The walk back home as the sun began to dip below the horizon was a somber affair. The artificial cheer had been completely spent, and what was left was the man beneath: tired, sad, and carrying a guilt he refused to name. He trudged beside her, his hands shoved deep in his pockets, his shoulders slumped. The neon lizard dangled limply from her hand.

They were two blocks from the safety—or the relative, familiar danger—of the house when Ethan stopped.

It was a small side street, cramped between two old brick buildings, perpetually stuck in shadow. A dumpster overflowed with black bags, and a single, flickering streetlight cast more doubt than illumination.

And there, leaning against the brick wall, was a woman.

At first, Ethan's brain, exhausted from its day of forced normalcy, registered her as a statue, a piece of modern art. Her body was swathed in bandages, not the clean, white kind from a first-aid kit, but stained, yellowish cloth, wrapped tightly from her neck down to her wrists and ankles, like a mummy from a low-budget film. The bandages were blotched with dark, fresh crimson blooms that seeped through the fabric in Rorschach patterns of pain.

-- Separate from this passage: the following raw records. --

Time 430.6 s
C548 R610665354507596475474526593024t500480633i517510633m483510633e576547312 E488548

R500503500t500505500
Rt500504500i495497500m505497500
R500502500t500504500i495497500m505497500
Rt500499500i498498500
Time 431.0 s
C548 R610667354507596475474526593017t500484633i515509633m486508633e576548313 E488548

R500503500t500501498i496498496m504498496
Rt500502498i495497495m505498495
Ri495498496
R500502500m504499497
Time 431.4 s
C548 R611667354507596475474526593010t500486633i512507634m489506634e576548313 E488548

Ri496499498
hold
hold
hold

Then, his eyes traveled upward, to where her head should have been.

There was nothing. Just the top of the bandaged column of her neck, ending in a ragged, bloody stump. No face. No hair. Just… absence.

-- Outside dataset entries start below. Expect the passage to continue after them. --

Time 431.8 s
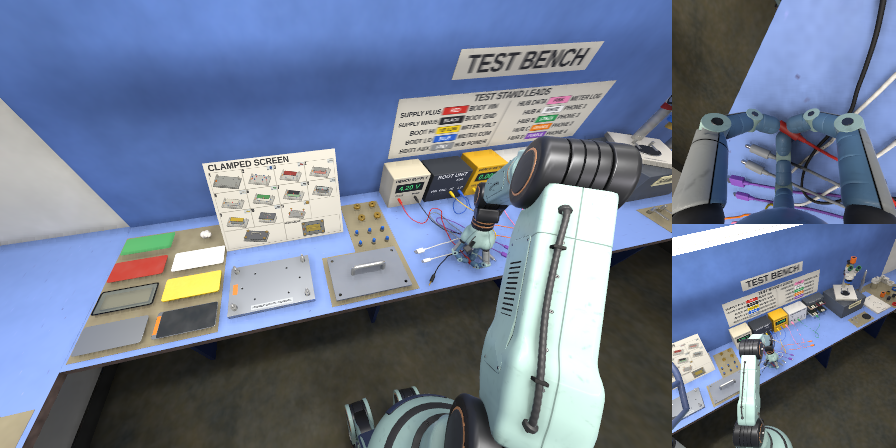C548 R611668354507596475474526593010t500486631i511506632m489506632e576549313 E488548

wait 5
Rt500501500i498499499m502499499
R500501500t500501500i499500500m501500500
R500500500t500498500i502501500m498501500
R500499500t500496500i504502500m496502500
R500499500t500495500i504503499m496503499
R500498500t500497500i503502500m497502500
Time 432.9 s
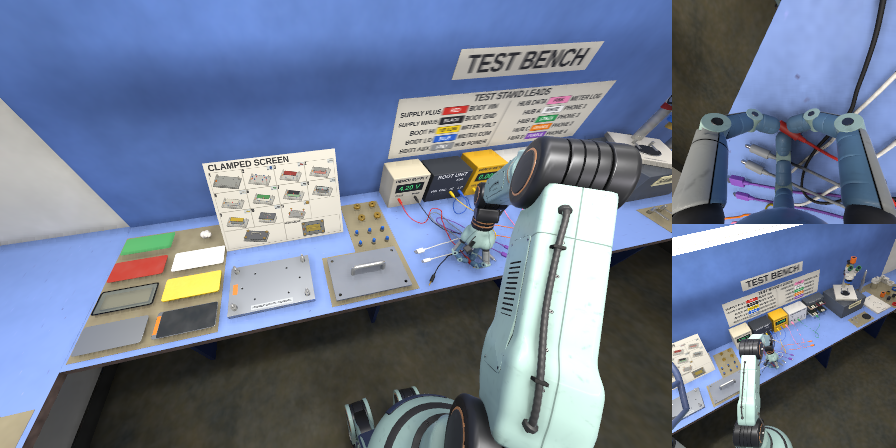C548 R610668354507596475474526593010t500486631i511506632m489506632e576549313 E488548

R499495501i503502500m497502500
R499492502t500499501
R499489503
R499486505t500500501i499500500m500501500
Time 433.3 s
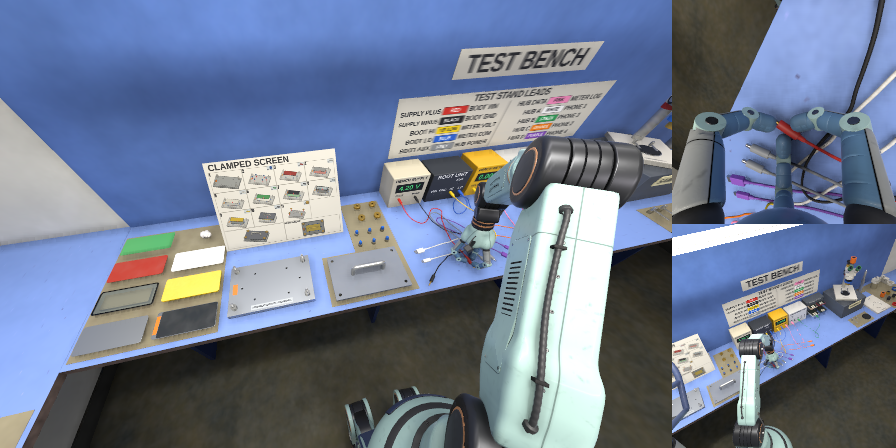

A cold that had nothing to do with the evening air seized Ethan's heart. His breath hitched in his throat, a tiny, pathetic sound.

Kaori, walking a step ahead, noticed he had stopped. She turned. "What is it?"

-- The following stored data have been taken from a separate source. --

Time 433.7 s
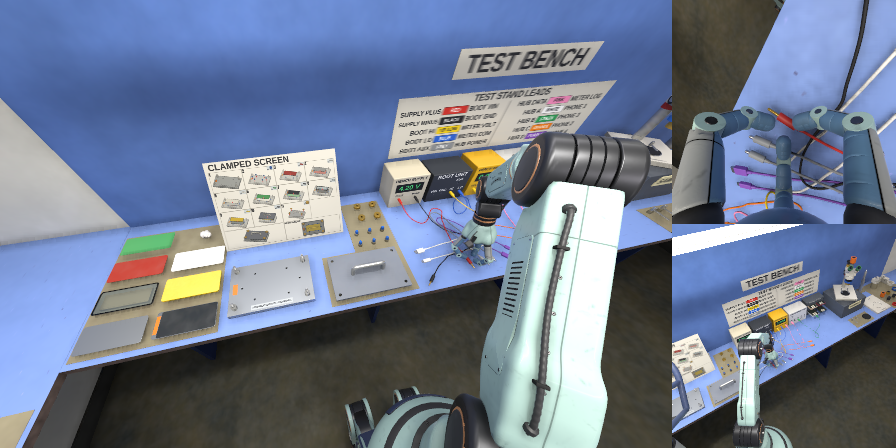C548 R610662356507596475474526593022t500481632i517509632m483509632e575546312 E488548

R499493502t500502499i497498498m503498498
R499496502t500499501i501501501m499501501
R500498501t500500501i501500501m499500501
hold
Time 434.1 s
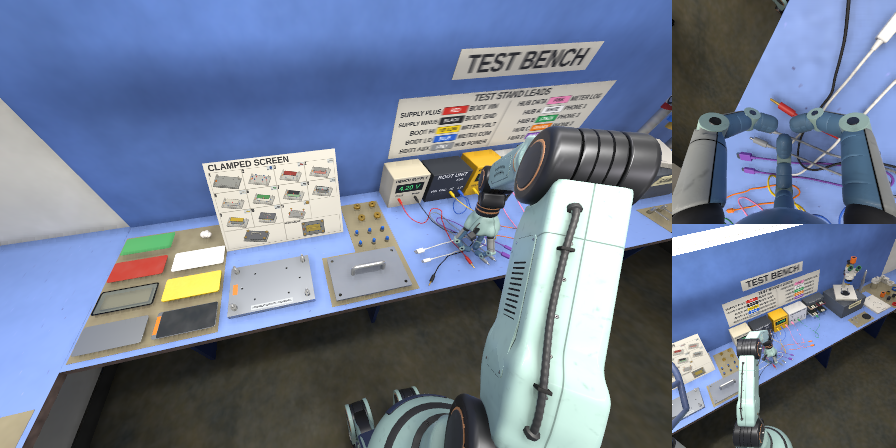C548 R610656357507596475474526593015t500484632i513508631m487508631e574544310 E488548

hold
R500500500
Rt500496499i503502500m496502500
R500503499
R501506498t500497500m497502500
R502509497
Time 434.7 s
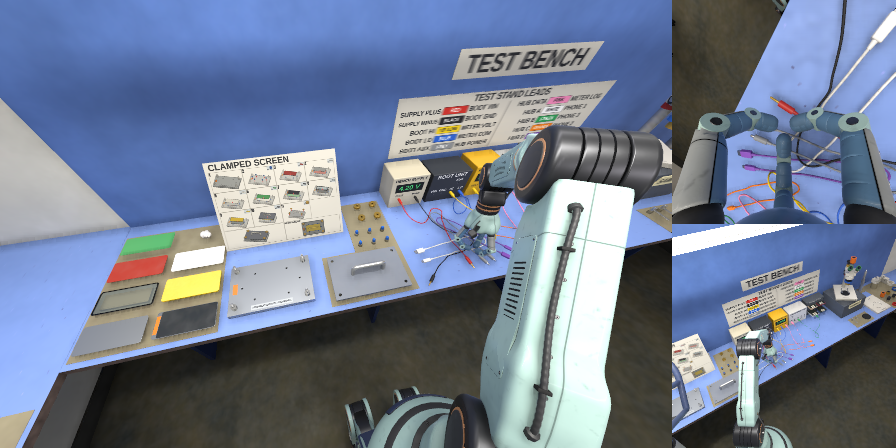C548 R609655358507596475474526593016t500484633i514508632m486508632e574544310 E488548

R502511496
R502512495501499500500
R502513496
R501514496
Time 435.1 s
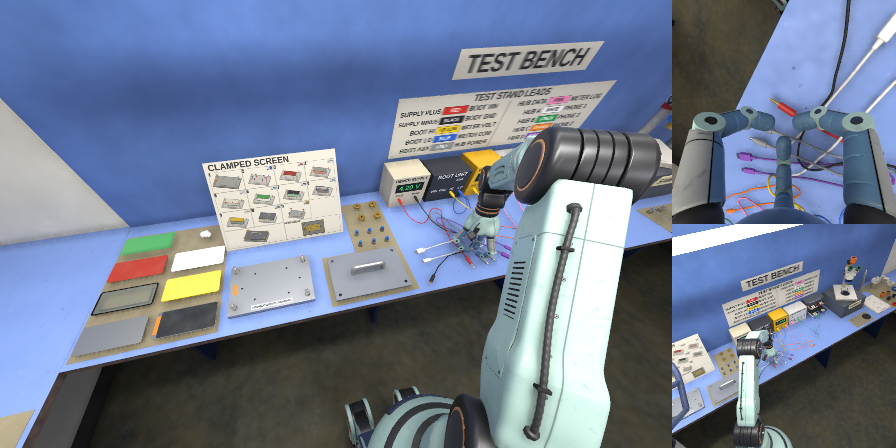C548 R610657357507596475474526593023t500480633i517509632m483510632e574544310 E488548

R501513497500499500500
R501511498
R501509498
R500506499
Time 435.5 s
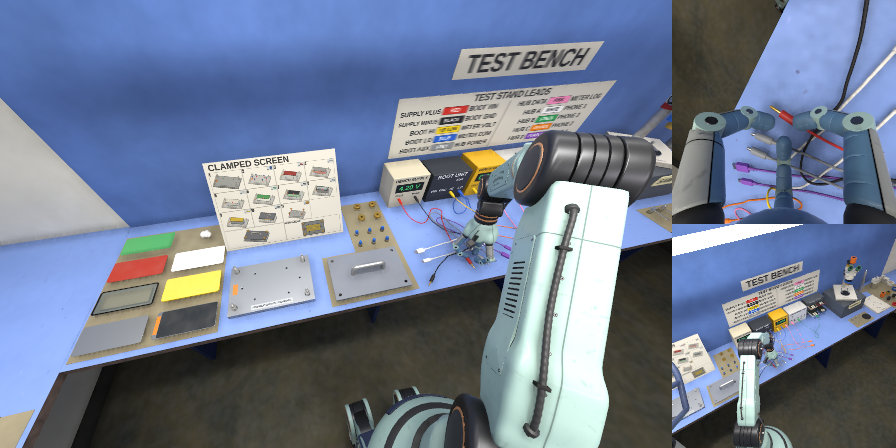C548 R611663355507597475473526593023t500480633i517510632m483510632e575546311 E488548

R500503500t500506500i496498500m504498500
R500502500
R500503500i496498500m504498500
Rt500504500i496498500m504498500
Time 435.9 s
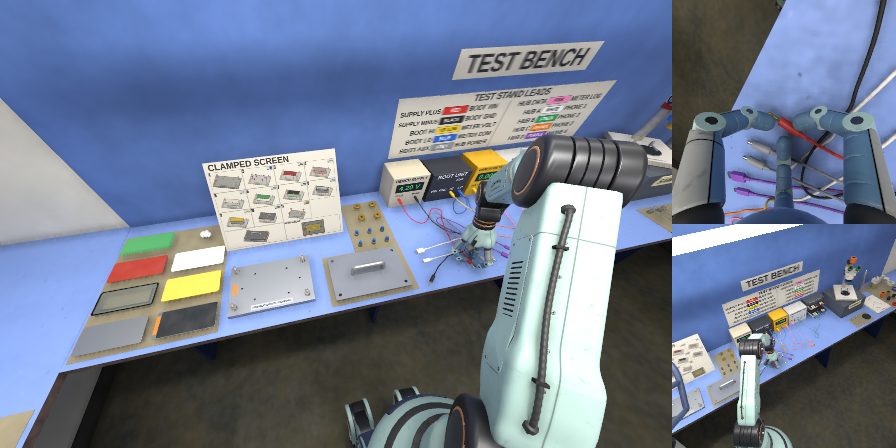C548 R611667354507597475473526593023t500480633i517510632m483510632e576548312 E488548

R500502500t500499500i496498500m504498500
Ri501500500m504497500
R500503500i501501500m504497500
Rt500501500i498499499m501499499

He couldn't speak. He could only stare, his finger trembling as he pointed a shaky hand towards the alley.

Kaori followed his gaze. Her brow furrowed. She saw a dirty alley, a dumpster, a flickering light. Nothing more.

"There is nothing there, Ethan," she said, her voice calm but firm.

But for him, it was everything. The headless woman pushed herself off the wall. The movement was stiff, jerky. She took a single, shuffling step forward, the bandages on her feet making a soft, rasping sound on the pavement that only he could hear. She stopped, her headless form oriented directly towards him.

It was more horrifying than the ghost in his house, more terrifying than the chainsaw killer. This was a quiet, personal horror. A wound that walked. A silent scream made flesh and bloody linen.

Kaori saw the absolute, unvarnished terror on his face. It wasn't the performative panic he used as a shield. This was real. Primal. His face was a ghastly white, his eyes wide with a horror so profound it seemed to swallow him whole.

"Ethan?" she said, her voice laced with a rare urgency. She stepped closer to him, placing a hand on his arm.

He flinched violently at her touch, his eyes still locked on the headless woman. A single, bloody tear welled up from the nothingness of her neck and traced a path down the stained bandages.

He finally found his voice, a broken whisper. "You… you really can't see her?"

Kaori looked again, her senses stretched to their limit. She saw only an empty alley. "There is nothing there."

The headless woman took another step, then dissolved into the deepening shadows between the buildings, vanishing as if she had never been.

The spell was broken. Ethan swayed on his feet, his body trembling. The entire day—the forced laughter, the fake smiles, the monumental effort to feel normal—shattered into a million pieces, leaving him exposed and raw before this new, unseen terror.

He looked at Kaori, his eyes filled with a devastating loneliness. She had been with him all day, but in that moment, facing a horror only he could perceive, he had never felt more alone.

Without a word, he turned and began walking quickly towards the house, his head down, the illusion of a lightened mood utterly destroyed, replaced by a cold, silent dread that was entirely his own to bear.